The Rewards of Sobriety

You won’t have to think about yourself as a person with no self-control or someone who says stupid things when drunk. You’ll also build your self-esteem by sticking with your decision to stay sober. Have you ever woken up unable to remember what happened the night before? Even if you don’t tend to black out under the influence, alcohol and drugs can make your memory foggy and unreliable. When you’re sober, you’ll feel sharper and more alert, and you’ll remember things better.

The Honest Truth About Being Sober

These recovery programs are mandated by drug courts, prescribed by doctors and widely praised by reformed addicts. A self-perpetuating belief system that can keep us in the grips of our addiction is the belief that we don’t deserve to be sober. While many of us don’t repeat this myth out loud, it’s definitely a common one. As our own worst enemies, we love to being sober sucks put ourselves down and keep the negative self-talk and self-loathing running rampant, and prolonging our addiction. When I got sober, I had these pie-in-the-sky ideas that if my addiction was under control, so were the rest of my problems. I found that the first six months of my sobriety, the problems that I had been running from, came crashing down head on.
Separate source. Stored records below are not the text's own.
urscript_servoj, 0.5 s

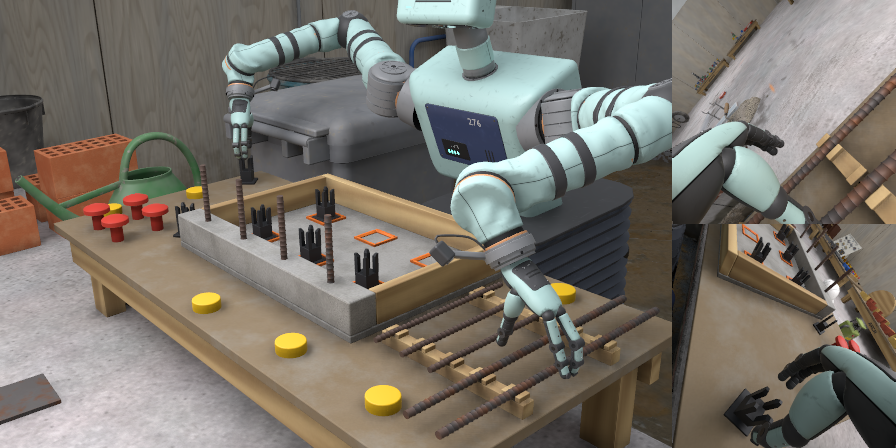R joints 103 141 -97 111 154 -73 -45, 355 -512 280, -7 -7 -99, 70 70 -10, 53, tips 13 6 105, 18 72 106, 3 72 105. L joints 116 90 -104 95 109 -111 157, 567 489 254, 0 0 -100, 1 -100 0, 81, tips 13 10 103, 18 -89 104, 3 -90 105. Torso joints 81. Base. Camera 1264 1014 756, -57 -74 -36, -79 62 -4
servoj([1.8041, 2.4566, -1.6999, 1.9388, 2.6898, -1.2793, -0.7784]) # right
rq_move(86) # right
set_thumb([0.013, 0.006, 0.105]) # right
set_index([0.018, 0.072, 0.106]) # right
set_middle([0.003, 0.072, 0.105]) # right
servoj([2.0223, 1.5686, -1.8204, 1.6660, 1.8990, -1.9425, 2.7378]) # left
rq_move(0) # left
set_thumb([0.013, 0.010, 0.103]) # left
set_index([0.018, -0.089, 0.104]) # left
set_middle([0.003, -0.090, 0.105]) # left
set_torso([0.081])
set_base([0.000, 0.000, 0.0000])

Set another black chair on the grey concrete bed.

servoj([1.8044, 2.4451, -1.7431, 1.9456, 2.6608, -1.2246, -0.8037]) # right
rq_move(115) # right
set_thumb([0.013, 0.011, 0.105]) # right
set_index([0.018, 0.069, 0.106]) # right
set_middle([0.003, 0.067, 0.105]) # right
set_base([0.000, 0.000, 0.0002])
Questions To Begin Your Journey Of Honesty

For some, relief from the need to lie is the most attractive aspect of addiction recovery. Yet in some cases the lies are so entrenched that they linger long after getting sober. If you don’t trust the evidence your client provided because you feel it misses parts of the story, do your own research. This prevents clients from saying that something dates back to 1902 if you can’t find any mentions of it before 1972—or if you find a story that clearly states that an event started in 1972. The legend is that the Fourth of July hot dog eating contest goes back to 1916 when four recent immigrants from Europe tried to eat as many hot dogs as possible in 12 minutes.

  • By consistently following through on promises and working a recovery program, loved ones can begin to see that this time will be different.
  • I enlist the help of my friends, sponsor, and teenage daughter to tell me the truth about how badly I’m lying to myself and others.
  • If you’re struggling with alcohol in some way and considering a life of sobriety, remember that “you are not the problem,” said McKowen.
  • When we cannot tell the truth, we will not know wholeness or wellness.
  • Many of these problems enter our lives because of our drinking.
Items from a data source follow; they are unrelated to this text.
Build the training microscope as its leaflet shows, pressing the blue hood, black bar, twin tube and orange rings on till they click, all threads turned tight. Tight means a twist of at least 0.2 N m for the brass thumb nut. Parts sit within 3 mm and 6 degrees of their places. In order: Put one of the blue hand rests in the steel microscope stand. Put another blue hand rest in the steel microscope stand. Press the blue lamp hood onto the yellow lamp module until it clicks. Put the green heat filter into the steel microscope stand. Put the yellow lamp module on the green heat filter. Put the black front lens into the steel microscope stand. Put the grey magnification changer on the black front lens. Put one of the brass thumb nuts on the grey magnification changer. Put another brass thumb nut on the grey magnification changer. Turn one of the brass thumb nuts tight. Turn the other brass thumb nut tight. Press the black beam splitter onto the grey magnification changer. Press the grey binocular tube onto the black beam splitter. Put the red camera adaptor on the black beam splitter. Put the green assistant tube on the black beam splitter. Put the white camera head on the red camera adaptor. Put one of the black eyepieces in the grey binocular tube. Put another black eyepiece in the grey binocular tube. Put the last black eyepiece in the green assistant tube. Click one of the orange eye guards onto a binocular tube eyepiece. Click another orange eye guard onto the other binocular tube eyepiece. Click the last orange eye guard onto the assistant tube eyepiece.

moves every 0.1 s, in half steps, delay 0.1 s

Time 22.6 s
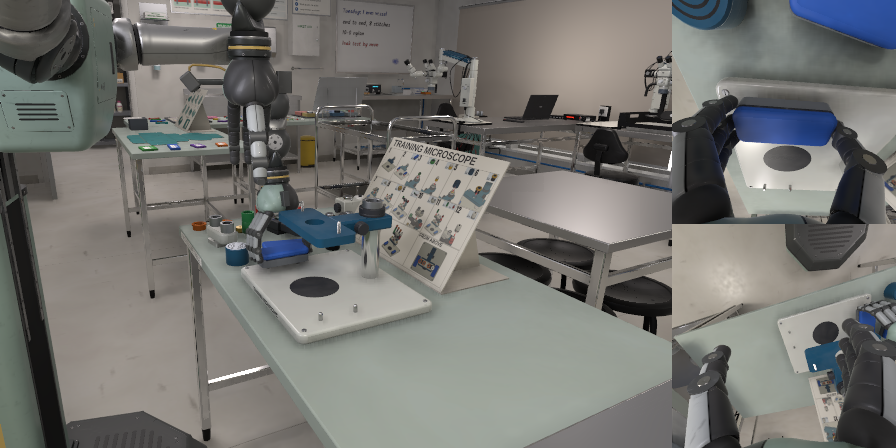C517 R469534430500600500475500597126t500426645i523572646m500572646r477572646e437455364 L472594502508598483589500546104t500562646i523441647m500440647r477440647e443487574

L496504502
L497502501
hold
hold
But people are diagnosed with these diseases every day, and if you abuse alcohol or drugs regularly, chances are high that you’ll eventually be one of them. When you’re sober, you don’t have to worry about developing life-threatening complications from your habits. Denying or simply avoiding the truth is often the first resort when facing a difficult or awkward situation. Perhaps throughout your time in active addiction, your family members or friends experienced emotional hurt.
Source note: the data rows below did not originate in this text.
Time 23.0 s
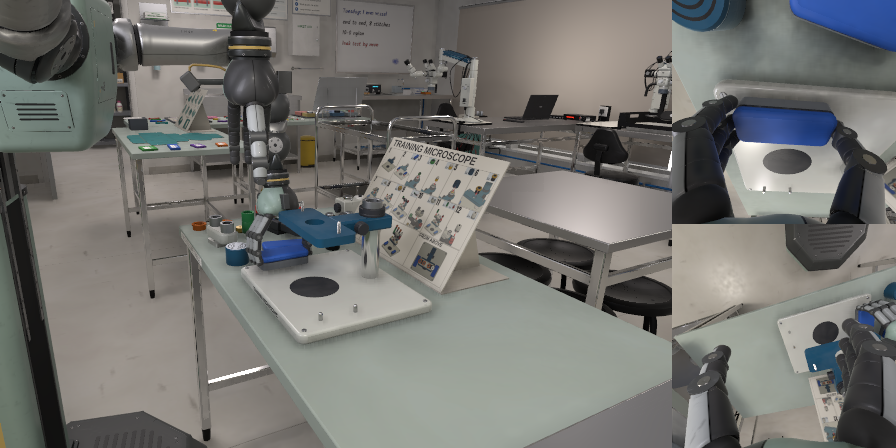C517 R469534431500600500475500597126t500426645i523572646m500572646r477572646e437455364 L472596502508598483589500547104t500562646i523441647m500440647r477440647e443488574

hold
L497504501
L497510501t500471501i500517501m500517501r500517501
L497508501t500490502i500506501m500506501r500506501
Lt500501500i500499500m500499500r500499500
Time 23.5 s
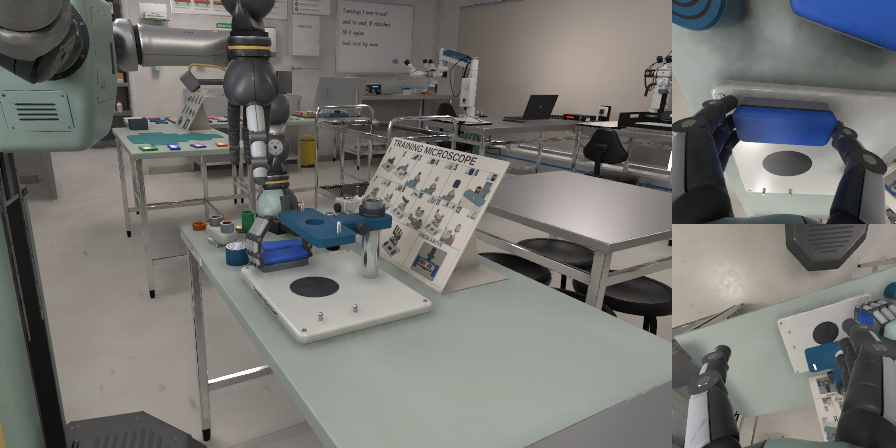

Join Recovery Connection in celebrating your recovery with our sobriety calculator. Three months ago I hit the benchmark called “Advanced Recovery” and suddenly things began to fall into place like they did not do in the early days of my sobriety. One morning, near the beginning of a meeting, the speaker asked if any newcomers, or anyone in their first 30 days of sobriety, wished to identify themselves.

  • I share stories of what transpired during my sobering up process – how I was berated and hurt by the person I trusted the most.
  • It can be hard to talk about the embarrassing acts we may have done to get that next drug or drink.
  • Honesty is a building block for lifelong recovery, but even it is no magical cure.
  • Have a suspicion that you and your client may not understand a fact?
  • Finding a voice of truth and hope in recovery is so essential.